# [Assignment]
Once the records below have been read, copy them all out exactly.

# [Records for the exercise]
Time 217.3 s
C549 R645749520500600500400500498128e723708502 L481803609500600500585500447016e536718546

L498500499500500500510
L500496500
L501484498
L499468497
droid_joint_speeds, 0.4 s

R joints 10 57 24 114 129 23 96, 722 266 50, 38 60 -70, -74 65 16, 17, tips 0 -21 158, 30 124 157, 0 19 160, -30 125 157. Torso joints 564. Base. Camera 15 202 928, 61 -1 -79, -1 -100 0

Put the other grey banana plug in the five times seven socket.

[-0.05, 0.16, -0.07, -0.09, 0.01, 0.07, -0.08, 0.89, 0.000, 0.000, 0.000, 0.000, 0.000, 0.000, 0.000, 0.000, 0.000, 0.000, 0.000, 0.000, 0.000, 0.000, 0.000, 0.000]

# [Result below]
Time 217.3 s
C549 R645749520500600500400500498128e723708502 L481803609500600500585500447016e536718546

L498500499500500500510
L500496500
L501484498
L499468497
droid_joint_speeds, 0.4 s

R joints 10 57 24 114 129 23 96, 722 266 50, 38 60 -70, -74 65 16, 17, tips 0 -21 158, 30 124 157, 0 19 160, -30 125 157. Torso joints 564. Base. Camera 15 202 928, 61 -1 -79, -1 -100 0

Put the other grey banana plug in the five times seven socket.

[-0.05, 0.16, -0.07, -0.09, 0.01, 0.07, -0.08, 0.89, 0.000, 0.000, 0.000, 0.000, 0.000, 0.000, 0.000, 0.000, 0.000, 0.000, 0.000, 0.000, 0.000, 0.000, 0.000, 0.000]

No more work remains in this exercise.